2.4. Clinical profile and outcomes

Basic demographic data including gender, age, co-morbidities, co-infections (e.g., Hepatitis B or C) opportunistic infections or AIDS-defining illnesses, CD4 cell count, and VL were collected upon enrolment and during follow-up using the patient chart and a standardized case report form. Outcomes at 1 year included the following

• 1.virologic suppression defined as VL <40copies/mL or undetectable at 1 year;
• 2.mortality (e.g., death/alive), and
• 3.retention in care defined as seen at least once on follow up within 1 year of enrollment.

2.5. Statistical analysis

We determined frequency distributions of demographic and clinical characteristics using mean or median, and range for quantitative variables. Missing variables was neither replaced nor estimated.

3. Results

3.1. Characteristics of the cohort

A total of 88 patients were included during the study period, enrolled by 6 different infectious disease providers within the institution. Of these, 82 were treatment naïve, 5 were treatment experienced and suspected to be failing ART (6.ph17, 16.ph17, 17.ph17 39.ph17, and 37.ph18), and one had a false positive HIV ELISA, confirmed by a negative Western Blot (4.ph19). All enrollees were Filipino, although one was half-European (31.ph18), and 2 had history of prolonged stays or travel abroad (34.ph17 and 27.ph17). Table 1 shows the majority were male (86/88, 97.7%), most of whom (61/88 [69.3%]) identified as men who had sex with men (MSM). Median age was 30 (range 19–65 years) and time from initial HIV diagnosis to first consult was 7.6 weeks (range 0–379.7). Of those who enrolled, 5 pairs acknowledged partnership at the time of the screening visit—32.ph17 and 33.ph17, 26.ph17 and 37.ph17, 35.ph17 and 36.ph17, 2.ph18 and 3.ph18, and 32.ph18 and 33.ph18.

Table 1.

Baseline characteristics of the cohort.

Characteristic N = 88	N (% or range)
Age, yr (median)	30 (19–65)
Sex
Male	86 (97.7)
Female	2 (2.3)
HIV status at enrollment
Treatment naïve	82 (93.2)
Treatment experienced	5 (5.7)
HIV negative	1 (1.1)
Sexual orientation
MSM or same sex	61 (69.3)
Heterosexual	5 (5.7)
Bisexual	8 (9.1)
Not reported	14 (15.9)
Social history
Smoking, any	23 (26.1)
Alcohol intake, any	42 (47.7)
Intravenous drug use (IVDU)	2 (2.3)
Co-morbidity (n = 79)
Hypertension	2
COPD	1
None	76
Not reported	9
Co-infection, untreated (n = 87)
Hepatitis B	9 (10.3)
Hepatitis C	1 (1.1)
Syphilis	15 (17.2)
Opportunistic infection
Tuberculosis	14
PCP	12
Baseline laboratory result∗
CD4 cells/mm3	94 (0–2296)
VL, copies/mL	168,473 (<20–1,729,378)
Subtype ViroSeq pro-RT (n = 85)
CRF01_AE	66
B	14
Potential A/E or other recombinants	5
HAART†
Yes	83
No data	5
HAART Regimen‡
TDF/3TC/EFV	77
TDF/3TC/LPV/r	3
AZT/3TC/LPV/r	2
AZT/3TC/NVP	1
Outcome, at 1 yr
Alive	87
Lost to follow up§	19
Dead	1
Repeat CD4 (n = 39)	327 (58–1481)
Virologic suppression (VL <40; n = 31)	24 (77.4)
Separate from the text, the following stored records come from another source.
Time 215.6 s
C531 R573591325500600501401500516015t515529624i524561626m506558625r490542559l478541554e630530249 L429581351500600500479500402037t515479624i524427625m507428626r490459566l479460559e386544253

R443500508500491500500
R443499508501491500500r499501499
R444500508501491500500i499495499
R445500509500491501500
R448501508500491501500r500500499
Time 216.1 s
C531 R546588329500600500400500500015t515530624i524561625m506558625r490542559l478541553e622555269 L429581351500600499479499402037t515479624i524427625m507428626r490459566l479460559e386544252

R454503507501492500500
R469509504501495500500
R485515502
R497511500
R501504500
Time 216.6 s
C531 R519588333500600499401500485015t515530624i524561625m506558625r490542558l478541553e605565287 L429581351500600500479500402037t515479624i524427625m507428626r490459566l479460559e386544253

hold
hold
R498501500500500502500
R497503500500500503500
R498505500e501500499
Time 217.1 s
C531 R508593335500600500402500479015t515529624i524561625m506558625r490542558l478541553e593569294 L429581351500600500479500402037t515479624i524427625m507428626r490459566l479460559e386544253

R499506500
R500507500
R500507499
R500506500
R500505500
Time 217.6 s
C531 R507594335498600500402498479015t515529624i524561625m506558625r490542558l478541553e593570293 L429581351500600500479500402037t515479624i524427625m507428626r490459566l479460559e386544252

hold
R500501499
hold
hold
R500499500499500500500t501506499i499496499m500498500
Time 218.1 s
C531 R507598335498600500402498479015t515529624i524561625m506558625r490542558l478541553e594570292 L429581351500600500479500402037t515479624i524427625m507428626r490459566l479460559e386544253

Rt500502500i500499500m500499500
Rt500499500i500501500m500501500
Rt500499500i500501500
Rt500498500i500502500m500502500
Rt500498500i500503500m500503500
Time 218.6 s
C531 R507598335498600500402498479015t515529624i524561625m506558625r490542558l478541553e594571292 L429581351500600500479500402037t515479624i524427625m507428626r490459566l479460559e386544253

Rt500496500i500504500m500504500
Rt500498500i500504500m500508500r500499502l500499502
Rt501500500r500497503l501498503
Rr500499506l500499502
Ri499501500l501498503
^∗Viral load using Abbot RealTime HIV-1.

^†HAART initiated after 1st study visit.

^‡HAART regimens were initiated prior to identification of drug resistant mutations.

^§Defined as not obtaining medications from the HIV clinic and/or with no consultation with the attending physician for >1 year.

LEGEND: TDF – Tenofovir, 3TC – Lamivudine, EFV – Efavirenz, LPV/r – Lopinavir-ritonavir, AZT – Zidovudine, NVP- Nevirapine.

At time of enrollment, the majority of patients had no known chronic co-morbid conditions (74/84, 88.1%). Only a few were co-infected with hepatitis B virus (HBV) (9/87, 10.3%) and only 1 had evidence of hepatitis C virus infection (1/87, 1.1%). Fifteen patients had serologic evidence of syphilis (15/87, 17.2%) with a reactive rapid plasma reagin test. A few had history of tuberculosis (14/88, 15.9%) and pneumocystis jirovecii pneumonia (12/88, 13.6%) (Table 1).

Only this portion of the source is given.